Businesses are under increasing pressure to ensure the experiences they provide customers are connected and consistent across all interactions. This is not an easy objective to achieve. As Forrester posits, delivering a seamless customer journey is difficult — if not impossible — with siloed systems, operations and processes.  

A customer-centric view across silos is required. Yet the customer journey has become more fragmented over time, and thus connecting the pieces has gotten more complex. In fact, the most difficult challenge is to maintain a seamless customer experience even when problems occur. 

This is where knowledge workers can play a critical role in smoothing the customer journey, but only if they are properly enabled. 

Pivot to Case Management

Those familiar with my earliest articles in CMSWire know I have been a raving fan of case management for some time now. And now two of my favorite topics have come together in a recent Forrester custom report, “The Future of Work and Customer Experience Requires a Case Management Approach.” 

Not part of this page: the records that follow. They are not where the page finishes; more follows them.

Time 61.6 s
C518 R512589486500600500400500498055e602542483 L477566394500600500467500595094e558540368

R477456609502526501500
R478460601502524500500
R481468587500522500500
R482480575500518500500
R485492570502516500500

As Forrester points out, “Using specialist systems — with no integration — makes it difficult to have visibility into the customer journey.”

Because enterprises have automated systems and driven transactions to self-service mobile and website applications, handling exceptions or ad hoc customer issues now occupies the most significant time and costs. 

Now the struggle is to give the ever increasing number of “knowledge” workers — like my customer service representative — the information needed to connect the dots in a world where exception management is increasingly difficult. This is exactly where case management helps delivers better experience along the entire customer journey.  

So no more talk of political pivots please. But a pivot to the digital assisted customer journey — powered by case management — would be quite welcome this November and beyond.